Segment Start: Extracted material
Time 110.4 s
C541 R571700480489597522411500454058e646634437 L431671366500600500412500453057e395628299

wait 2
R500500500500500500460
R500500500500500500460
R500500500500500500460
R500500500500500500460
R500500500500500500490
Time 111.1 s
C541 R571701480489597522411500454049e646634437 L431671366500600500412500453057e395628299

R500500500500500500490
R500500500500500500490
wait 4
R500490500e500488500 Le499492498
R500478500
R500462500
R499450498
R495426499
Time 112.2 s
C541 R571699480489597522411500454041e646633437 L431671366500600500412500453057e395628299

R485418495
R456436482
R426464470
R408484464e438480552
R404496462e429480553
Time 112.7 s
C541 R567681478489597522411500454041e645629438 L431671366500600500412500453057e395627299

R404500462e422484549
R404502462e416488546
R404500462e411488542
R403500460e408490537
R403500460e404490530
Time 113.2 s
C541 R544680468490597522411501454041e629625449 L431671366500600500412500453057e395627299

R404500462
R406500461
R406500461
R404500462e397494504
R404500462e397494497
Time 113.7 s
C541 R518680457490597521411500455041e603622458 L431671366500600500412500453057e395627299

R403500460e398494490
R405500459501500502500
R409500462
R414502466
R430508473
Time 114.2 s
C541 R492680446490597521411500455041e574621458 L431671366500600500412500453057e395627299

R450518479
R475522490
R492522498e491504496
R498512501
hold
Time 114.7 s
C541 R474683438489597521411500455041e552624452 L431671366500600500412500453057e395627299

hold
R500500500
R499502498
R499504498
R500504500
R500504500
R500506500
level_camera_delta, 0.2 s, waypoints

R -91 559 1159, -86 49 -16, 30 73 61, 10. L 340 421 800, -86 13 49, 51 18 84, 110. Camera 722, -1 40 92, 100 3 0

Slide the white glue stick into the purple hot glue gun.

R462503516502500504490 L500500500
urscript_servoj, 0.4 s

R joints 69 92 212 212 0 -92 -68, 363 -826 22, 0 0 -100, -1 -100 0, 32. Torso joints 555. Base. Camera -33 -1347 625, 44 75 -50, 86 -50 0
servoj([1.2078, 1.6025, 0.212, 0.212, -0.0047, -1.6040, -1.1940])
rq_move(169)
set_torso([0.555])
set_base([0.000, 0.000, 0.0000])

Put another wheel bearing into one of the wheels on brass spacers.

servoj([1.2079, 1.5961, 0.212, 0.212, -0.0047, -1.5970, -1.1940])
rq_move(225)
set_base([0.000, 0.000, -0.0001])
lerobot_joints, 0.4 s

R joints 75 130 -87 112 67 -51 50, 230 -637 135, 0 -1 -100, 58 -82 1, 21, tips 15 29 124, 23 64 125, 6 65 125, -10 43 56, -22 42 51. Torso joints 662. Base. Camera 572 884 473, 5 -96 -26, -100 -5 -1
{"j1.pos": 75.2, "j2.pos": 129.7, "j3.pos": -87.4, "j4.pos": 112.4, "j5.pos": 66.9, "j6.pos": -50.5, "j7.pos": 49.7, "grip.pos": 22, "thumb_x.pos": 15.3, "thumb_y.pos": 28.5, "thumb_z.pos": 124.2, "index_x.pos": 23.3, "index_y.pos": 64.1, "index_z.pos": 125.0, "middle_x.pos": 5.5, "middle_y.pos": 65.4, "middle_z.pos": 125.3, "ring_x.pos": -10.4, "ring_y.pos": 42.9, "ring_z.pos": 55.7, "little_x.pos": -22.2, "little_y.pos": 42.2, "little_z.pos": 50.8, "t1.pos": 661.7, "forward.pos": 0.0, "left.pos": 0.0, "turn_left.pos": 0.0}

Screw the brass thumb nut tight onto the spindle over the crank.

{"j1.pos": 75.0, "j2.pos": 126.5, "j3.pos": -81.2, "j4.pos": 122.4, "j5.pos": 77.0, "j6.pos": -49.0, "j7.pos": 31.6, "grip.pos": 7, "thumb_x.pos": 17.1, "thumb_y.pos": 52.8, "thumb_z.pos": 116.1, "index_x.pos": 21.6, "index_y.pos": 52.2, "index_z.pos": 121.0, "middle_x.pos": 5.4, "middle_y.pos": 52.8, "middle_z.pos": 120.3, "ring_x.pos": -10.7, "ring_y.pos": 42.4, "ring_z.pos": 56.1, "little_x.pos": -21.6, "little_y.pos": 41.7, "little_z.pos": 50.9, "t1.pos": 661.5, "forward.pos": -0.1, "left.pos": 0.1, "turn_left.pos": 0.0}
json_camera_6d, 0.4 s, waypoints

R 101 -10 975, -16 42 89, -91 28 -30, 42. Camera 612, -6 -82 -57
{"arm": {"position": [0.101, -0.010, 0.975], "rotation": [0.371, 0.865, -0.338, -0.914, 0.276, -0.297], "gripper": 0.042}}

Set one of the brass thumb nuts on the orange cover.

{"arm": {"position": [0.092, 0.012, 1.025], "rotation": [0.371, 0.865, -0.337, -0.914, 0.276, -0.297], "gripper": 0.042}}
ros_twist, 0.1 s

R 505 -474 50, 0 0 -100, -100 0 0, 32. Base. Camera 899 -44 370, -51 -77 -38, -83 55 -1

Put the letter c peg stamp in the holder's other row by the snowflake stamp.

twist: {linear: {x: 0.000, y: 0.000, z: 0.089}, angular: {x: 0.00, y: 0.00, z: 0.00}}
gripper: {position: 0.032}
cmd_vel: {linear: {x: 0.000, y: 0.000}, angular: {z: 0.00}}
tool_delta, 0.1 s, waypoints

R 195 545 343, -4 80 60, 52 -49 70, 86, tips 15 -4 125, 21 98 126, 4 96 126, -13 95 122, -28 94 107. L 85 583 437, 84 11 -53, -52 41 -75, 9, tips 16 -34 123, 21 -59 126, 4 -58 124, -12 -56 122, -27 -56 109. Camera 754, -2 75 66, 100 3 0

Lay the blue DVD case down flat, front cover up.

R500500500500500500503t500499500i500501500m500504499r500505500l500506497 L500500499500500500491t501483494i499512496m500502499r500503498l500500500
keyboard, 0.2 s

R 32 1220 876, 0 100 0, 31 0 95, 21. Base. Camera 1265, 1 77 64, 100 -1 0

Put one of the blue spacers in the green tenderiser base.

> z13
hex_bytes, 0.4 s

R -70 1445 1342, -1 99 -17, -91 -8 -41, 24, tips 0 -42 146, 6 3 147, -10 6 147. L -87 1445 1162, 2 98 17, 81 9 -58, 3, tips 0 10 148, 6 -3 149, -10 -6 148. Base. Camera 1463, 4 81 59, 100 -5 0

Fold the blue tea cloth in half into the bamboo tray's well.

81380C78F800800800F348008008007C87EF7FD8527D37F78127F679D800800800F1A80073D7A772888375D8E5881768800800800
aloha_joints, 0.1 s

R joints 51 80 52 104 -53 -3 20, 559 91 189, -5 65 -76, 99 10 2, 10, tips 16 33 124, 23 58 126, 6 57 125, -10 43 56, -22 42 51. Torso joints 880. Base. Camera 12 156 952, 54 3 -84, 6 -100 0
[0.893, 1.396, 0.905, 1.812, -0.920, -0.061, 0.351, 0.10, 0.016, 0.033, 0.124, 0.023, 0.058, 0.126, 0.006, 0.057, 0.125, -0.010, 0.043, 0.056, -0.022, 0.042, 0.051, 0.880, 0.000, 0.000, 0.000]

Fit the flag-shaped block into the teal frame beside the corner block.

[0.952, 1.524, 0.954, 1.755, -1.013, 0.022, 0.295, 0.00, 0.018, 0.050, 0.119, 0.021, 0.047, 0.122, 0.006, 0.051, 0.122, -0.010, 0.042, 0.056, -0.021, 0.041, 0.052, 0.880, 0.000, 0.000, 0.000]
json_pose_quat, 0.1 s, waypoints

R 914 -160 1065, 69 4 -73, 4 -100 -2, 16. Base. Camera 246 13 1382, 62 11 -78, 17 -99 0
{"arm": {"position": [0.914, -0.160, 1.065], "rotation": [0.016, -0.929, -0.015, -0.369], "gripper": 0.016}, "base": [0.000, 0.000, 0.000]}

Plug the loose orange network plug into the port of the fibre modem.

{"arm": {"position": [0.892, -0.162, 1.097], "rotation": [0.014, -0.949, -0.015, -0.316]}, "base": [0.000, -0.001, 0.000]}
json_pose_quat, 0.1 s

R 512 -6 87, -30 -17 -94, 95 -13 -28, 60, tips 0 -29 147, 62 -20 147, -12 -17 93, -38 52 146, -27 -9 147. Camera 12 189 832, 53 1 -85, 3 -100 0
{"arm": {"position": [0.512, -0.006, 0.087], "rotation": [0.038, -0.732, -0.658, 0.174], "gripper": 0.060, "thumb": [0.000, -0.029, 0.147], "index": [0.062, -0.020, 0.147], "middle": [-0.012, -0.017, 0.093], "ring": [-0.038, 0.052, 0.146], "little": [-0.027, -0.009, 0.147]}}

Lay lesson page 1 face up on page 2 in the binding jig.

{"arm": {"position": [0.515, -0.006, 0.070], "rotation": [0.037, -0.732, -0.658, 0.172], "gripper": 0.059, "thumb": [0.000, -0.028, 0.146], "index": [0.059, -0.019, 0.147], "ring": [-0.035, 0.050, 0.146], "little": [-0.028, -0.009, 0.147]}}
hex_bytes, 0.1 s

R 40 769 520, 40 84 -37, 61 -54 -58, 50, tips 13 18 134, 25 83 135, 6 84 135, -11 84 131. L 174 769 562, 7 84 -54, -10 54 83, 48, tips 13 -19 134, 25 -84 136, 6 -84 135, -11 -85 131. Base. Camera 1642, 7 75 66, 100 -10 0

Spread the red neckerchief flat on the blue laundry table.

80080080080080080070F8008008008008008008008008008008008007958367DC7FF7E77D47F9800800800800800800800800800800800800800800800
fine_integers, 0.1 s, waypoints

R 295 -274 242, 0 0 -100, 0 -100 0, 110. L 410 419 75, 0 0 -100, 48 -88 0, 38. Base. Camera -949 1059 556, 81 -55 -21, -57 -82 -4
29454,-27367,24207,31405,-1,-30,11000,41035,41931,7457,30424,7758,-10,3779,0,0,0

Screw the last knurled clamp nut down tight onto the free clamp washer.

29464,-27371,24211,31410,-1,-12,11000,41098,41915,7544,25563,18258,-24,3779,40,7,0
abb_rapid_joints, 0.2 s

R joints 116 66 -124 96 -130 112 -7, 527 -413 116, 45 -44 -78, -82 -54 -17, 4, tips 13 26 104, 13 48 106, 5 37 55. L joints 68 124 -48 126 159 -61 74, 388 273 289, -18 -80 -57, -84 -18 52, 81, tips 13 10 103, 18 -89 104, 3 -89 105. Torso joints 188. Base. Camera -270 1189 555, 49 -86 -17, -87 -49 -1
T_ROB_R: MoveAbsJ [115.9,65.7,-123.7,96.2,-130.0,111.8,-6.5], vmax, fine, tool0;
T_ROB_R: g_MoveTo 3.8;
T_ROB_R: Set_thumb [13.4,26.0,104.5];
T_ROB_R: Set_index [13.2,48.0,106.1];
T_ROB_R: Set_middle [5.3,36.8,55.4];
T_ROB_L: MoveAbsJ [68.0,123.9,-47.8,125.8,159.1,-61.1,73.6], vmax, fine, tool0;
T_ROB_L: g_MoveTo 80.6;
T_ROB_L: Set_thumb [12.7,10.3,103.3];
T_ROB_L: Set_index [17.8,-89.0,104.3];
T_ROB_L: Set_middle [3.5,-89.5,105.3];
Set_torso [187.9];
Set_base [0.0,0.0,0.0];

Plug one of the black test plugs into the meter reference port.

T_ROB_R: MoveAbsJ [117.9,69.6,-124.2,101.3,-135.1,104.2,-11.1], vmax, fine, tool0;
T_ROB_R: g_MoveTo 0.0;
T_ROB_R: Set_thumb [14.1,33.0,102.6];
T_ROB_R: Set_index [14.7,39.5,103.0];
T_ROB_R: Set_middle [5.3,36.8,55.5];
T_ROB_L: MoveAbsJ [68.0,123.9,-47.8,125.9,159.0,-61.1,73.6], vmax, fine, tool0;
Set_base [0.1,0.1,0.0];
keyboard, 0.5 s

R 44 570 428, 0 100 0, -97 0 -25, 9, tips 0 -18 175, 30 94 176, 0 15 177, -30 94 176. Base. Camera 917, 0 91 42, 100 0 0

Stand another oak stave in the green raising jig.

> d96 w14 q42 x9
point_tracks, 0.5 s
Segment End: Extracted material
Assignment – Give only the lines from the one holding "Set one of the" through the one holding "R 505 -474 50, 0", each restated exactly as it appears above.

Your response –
Set one of the brass thumb nuts on the orange cover.

{"arm": {"position": [0.092, 0.012, 1.025], "rotation": [0.371, 0.865, -0.337, -0.914, 0.276, -0.297], "gripper": 0.042}}
ros_twist, 0.1 s

R 505 -474 50, 0 0 -100, -100 0 0, 32. Base. Camera 899 -44 370, -51 -77 -38, -83 55 -1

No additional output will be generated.